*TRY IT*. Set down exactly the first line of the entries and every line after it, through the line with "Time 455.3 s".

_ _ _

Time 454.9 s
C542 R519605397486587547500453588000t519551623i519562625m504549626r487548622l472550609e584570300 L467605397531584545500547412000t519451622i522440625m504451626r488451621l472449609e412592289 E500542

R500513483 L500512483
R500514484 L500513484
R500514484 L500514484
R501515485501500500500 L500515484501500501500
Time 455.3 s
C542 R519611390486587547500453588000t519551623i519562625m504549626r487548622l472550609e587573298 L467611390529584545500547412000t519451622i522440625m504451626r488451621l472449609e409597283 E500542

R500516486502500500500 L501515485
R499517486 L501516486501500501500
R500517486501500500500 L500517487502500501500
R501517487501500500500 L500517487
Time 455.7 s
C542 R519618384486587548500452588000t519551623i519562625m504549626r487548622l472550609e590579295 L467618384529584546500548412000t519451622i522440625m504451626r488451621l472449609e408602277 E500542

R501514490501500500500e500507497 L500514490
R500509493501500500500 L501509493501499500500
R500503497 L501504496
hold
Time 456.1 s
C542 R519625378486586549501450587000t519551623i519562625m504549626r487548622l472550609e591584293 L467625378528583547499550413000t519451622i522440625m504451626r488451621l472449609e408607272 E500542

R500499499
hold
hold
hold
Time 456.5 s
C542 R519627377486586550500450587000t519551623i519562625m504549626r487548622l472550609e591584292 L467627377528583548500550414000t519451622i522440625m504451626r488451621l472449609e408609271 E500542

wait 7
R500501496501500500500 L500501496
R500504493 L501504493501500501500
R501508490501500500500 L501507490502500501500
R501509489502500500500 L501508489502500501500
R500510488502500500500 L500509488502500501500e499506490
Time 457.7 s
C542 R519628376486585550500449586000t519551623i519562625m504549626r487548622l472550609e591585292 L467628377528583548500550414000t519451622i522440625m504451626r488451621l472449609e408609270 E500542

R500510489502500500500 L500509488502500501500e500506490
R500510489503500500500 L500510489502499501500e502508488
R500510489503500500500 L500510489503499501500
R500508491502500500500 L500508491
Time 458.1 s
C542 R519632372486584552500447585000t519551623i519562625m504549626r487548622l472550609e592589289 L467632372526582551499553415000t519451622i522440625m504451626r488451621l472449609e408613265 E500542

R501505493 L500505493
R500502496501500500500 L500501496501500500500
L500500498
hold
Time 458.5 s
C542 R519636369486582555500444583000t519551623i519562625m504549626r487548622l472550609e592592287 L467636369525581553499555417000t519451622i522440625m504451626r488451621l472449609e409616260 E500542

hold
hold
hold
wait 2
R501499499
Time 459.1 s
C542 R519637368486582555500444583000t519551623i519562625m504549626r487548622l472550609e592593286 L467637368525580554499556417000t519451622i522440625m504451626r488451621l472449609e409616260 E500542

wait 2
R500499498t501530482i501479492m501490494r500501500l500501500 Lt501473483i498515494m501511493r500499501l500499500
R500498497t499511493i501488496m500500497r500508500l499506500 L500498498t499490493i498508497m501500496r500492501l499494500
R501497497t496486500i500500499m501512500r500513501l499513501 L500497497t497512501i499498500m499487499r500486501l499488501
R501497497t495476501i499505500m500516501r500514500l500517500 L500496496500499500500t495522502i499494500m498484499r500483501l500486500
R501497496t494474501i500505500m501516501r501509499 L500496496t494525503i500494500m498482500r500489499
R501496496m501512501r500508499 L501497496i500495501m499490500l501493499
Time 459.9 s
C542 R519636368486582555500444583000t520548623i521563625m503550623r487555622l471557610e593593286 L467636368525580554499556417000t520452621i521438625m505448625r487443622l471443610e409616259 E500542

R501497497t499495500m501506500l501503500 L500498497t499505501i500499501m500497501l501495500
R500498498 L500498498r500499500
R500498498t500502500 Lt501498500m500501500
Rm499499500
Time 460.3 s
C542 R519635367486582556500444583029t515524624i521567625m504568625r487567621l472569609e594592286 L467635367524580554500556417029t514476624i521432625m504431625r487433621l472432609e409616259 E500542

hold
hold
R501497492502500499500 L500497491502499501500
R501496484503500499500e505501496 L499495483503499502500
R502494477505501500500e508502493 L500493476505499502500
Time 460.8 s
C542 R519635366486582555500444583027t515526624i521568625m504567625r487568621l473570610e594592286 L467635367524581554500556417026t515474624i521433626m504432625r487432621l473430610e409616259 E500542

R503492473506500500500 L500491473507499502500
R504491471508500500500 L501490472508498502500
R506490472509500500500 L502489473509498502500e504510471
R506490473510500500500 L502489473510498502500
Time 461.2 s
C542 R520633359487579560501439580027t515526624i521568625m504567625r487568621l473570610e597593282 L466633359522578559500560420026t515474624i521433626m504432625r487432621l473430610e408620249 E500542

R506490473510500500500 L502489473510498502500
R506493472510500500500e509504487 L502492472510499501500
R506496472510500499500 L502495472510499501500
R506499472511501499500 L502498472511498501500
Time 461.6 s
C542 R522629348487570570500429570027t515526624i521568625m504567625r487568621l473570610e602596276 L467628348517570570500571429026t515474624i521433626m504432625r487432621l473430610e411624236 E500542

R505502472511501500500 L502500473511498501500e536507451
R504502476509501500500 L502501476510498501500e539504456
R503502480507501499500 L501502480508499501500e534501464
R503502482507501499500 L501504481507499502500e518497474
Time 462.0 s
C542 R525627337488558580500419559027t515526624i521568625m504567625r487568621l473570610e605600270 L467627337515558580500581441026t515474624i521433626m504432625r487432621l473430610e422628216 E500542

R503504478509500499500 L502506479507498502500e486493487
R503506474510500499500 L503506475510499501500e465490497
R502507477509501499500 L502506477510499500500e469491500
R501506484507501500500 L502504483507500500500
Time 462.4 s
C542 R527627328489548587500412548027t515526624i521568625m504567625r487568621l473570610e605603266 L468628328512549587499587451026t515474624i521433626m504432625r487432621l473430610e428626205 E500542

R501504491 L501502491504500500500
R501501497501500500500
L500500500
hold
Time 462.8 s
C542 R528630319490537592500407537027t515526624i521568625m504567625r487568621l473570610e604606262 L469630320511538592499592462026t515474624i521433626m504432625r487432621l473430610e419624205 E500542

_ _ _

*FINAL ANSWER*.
Time 454.9 s
C542 R519605397486587547500453588000t519551623i519562625m504549626r487548622l472550609e584570300 L467605397531584545500547412000t519451622i522440625m504451626r488451621l472449609e412592289 E500542

R500513483 L500512483
R500514484 L500513484
R500514484 L500514484
R501515485501500500500 L500515484501500501500
Time 455.3 s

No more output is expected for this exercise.